Adiabatic Heteronuclear Isotropic Mixing in Low-Field Nuclear Magnetic Resonance
Zefan Zhang, Christian Hilty

TL;DR
This paper shows how adiabatic pulses improve polarization transfer in low-field NMR, making it more reliable for real-world applications.
Contribution
The study introduces adiabatic pulses for efficient and robust isotropic mixing in low-field NMR.
Findings
Adiabatic WURST pulses achieved 50% polarization transfer with minimal degradation under B1 miscalibration.
DIPSI-2 pulses had higher efficiency but lower signal-to-noise and were more sensitive to miscalibration.

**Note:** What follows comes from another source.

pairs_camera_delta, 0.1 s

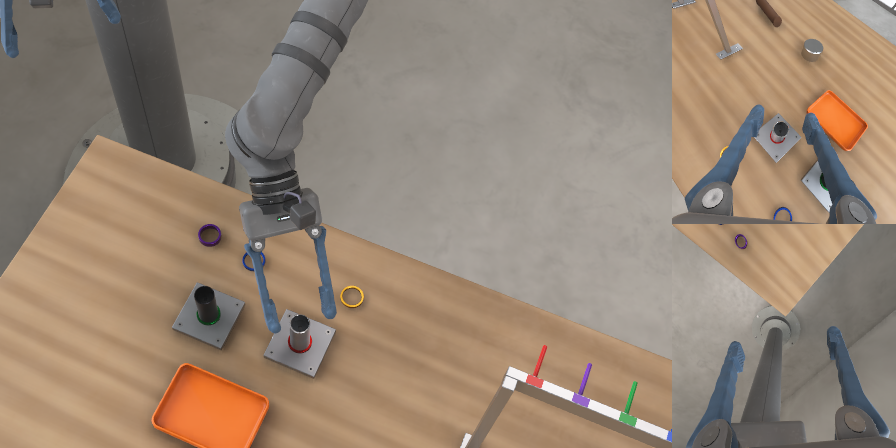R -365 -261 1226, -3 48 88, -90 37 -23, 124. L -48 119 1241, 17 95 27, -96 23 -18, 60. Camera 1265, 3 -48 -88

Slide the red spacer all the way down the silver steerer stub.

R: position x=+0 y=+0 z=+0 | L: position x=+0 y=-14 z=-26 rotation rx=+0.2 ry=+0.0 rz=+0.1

Simulations predicted experimental results within 18%, validating their use for pulse design in low-field NMR.
Abstract
The heteronuclear isotropic mixing between 1H and 19F spins is demonstrated in low-field NMR. The efficient polarization transfer between nuclei expands the application range of low-field NMR in the chemical space, which is being made possible by new techniques of nuclear spin hyperpolarization. The isotropic mixing is demonstrated using a heteronuclear two-dimensional correlation spectrum of 3-fluoropyridine. An adiabatic WURST pulse achieved 50% transfer over the frequency difference of 2149 Hz in a magnetic field of 0.86 mT. While the efficiency of the DIPSI-2 was higher at 63%, it yielded a 26% less signal-to-noise ratio, compared to the WURST pulse experiment. In the presence of a 20% B 1 miscalibration, the DIPSI-2 mixing efficiency degraded to 26%, whereas the adiabatic pulse performance was reduced by only 1% at an amplitude reduced by 62.5%. The smooth amplitude profile at low…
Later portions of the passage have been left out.